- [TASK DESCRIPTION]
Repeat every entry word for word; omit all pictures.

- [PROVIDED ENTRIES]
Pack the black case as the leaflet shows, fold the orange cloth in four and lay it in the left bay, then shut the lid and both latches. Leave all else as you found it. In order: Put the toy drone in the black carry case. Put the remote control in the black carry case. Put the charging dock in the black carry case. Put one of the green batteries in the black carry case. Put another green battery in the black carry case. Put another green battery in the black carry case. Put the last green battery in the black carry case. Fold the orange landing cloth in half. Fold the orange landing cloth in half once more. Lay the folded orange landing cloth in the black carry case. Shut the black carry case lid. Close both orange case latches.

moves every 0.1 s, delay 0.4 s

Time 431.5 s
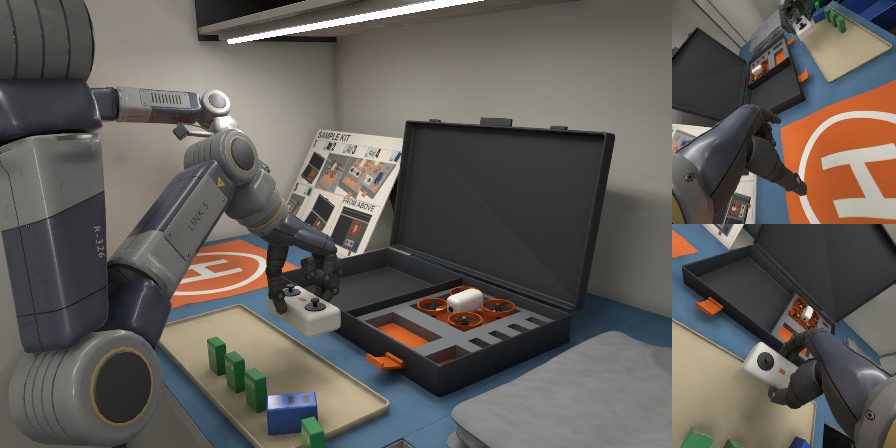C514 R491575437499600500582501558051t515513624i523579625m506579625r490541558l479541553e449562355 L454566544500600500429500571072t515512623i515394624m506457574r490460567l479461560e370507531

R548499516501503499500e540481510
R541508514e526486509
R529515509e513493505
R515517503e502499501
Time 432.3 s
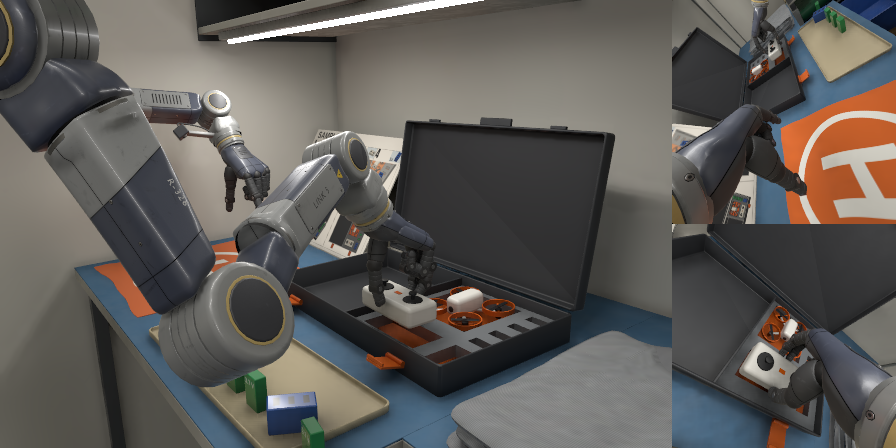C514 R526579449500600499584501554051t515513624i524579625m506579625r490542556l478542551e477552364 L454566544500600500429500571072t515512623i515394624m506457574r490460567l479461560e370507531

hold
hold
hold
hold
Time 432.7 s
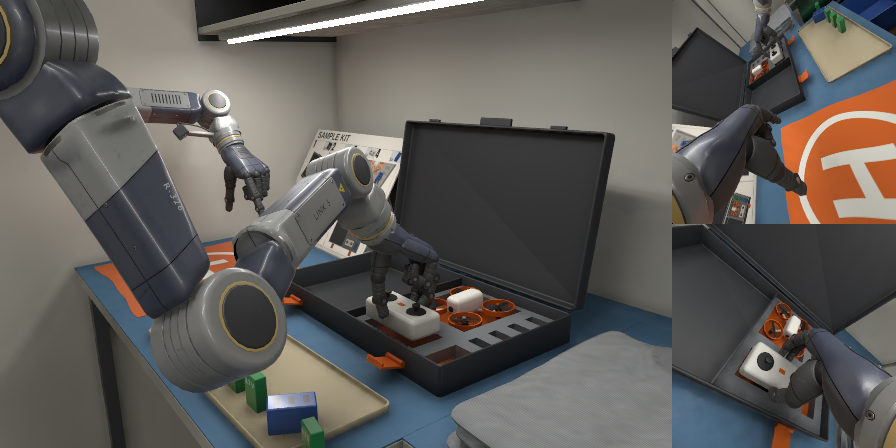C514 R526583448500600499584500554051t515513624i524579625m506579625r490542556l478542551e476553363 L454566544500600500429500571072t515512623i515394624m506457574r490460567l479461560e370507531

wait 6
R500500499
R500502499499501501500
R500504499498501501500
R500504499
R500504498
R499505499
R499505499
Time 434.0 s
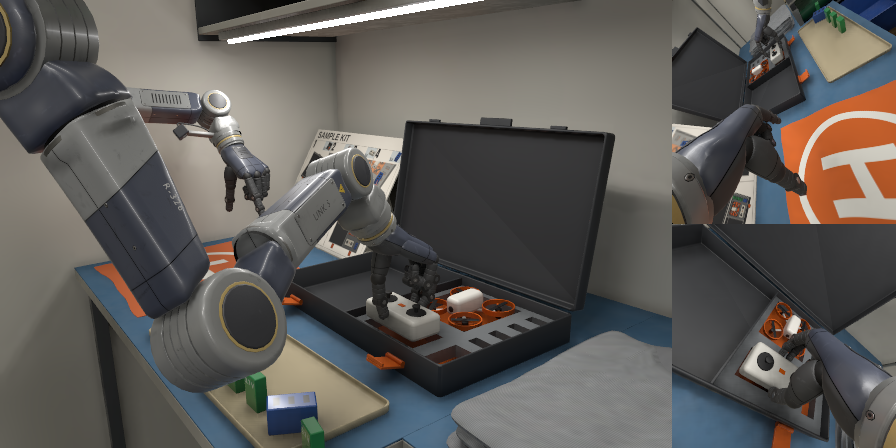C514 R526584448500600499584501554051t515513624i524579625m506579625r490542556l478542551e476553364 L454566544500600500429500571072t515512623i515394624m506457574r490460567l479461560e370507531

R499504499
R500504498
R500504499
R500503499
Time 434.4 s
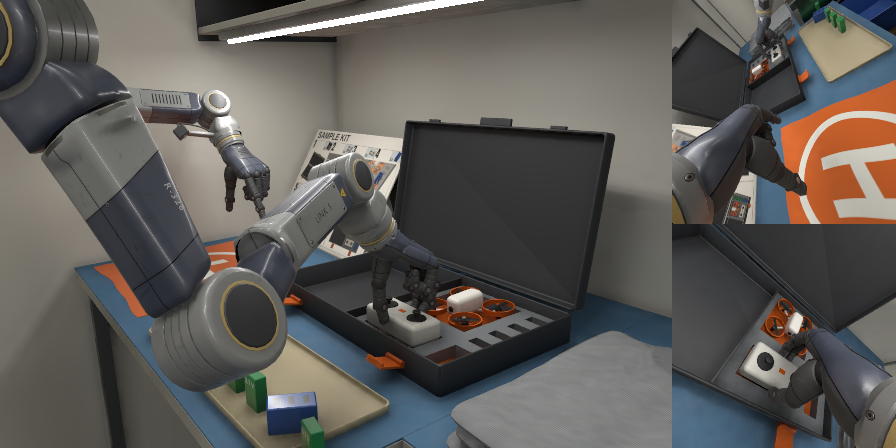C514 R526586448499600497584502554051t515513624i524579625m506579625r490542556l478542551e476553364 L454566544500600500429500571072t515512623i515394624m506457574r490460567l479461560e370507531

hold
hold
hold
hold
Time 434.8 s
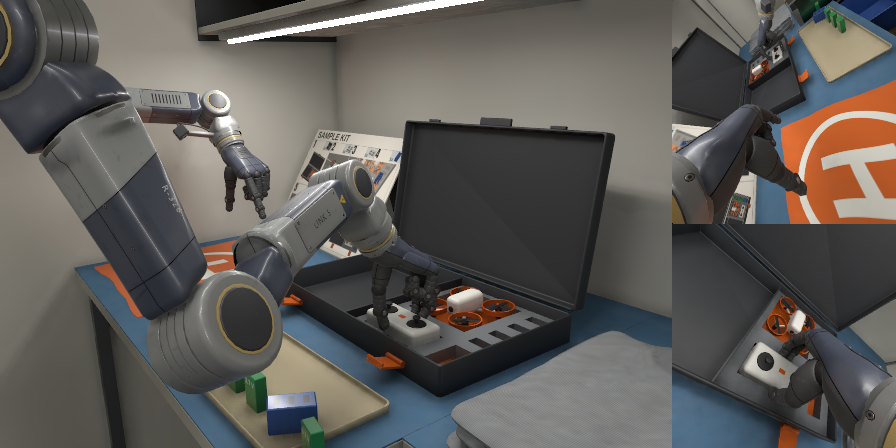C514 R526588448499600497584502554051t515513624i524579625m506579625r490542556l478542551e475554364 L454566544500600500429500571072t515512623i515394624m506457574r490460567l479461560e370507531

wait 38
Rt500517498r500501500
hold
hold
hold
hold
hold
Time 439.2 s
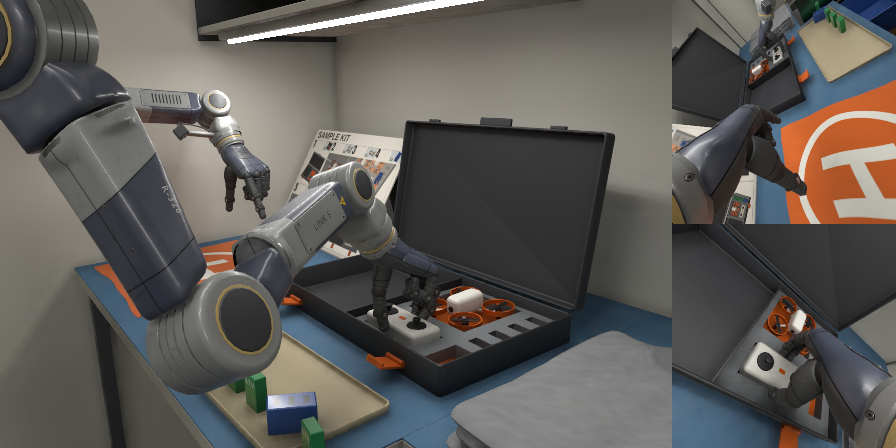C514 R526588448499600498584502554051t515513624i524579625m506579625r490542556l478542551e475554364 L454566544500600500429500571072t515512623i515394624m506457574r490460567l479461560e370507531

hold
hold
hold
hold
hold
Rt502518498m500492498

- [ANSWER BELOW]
Pack the black case as the leaflet shows, fold the orange cloth in four and lay it in the left bay, then shut the lid and both latches. Leave all else as you found it. In order: Put the toy drone in the black carry case. Put the remote control in the black carry case. Put the charging dock in the black carry case. Put one of the green batteries in the black carry case. Put another green battery in the black carry case. Put another green battery in the black carry case. Put the last green battery in the black carry case. Fold the orange landing cloth in half. Fold the orange landing cloth in half once more. Lay the folded orange landing cloth in the black carry case. Shut the black carry case lid. Close both orange case latches.

moves every 0.1 s, delay 0.4 s

Time 431.5 s
C514 R491575437499600500582501558051t515513624i523579625m506579625r490541558l479541553e449562355 L454566544500600500429500571072t515512623i515394624m506457574r490460567l479461560e370507531

R548499516501503499500e540481510
R541508514e526486509
R529515509e513493505
R515517503e502499501
Time 432.3 s
C514 R526579449500600499584501554051t515513624i524579625m506579625r490542556l478542551e477552364 L454566544500600500429500571072t515512623i515394624m506457574r490460567l479461560e370507531

hold
hold
hold
hold
Time 432.7 s
C514 R526583448500600499584500554051t515513624i524579625m506579625r490542556l478542551e476553363 L454566544500600500429500571072t515512623i515394624m506457574r490460567l479461560e370507531

wait 6
R500500499
R500502499499501501500
R500504499498501501500
R500504499
R500504498
R499505499
R499505499
Time 434.0 s
C514 R526584448500600499584501554051t515513624i524579625m506579625r490542556l478542551e476553364 L454566544500600500429500571072t515512623i515394624m506457574r490460567l479461560e370507531

R499504499
R500504498
R500504499
R500503499
Time 434.4 s
C514 R526586448499600497584502554051t515513624i524579625m506579625r490542556l478542551e476553364 L454566544500600500429500571072t515512623i515394624m506457574r490460567l479461560e370507531

hold
hold
hold
hold
Time 434.8 s
C514 R526588448499600497584502554051t515513624i524579625m506579625r490542556l478542551e475554364 L454566544500600500429500571072t515512623i515394624m506457574r490460567l479461560e370507531

wait 38
Rt500517498r500501500
hold
hold
hold
hold
hold
Time 439.2 s
C514 R526588448499600498584502554051t515513624i524579625m506579625r490542556l478542551e475554364 L454566544500600500429500571072t515512623i515394624m506457574r490460567l479461560e370507531

hold
hold
hold
hold
hold
Rt502518498m500492498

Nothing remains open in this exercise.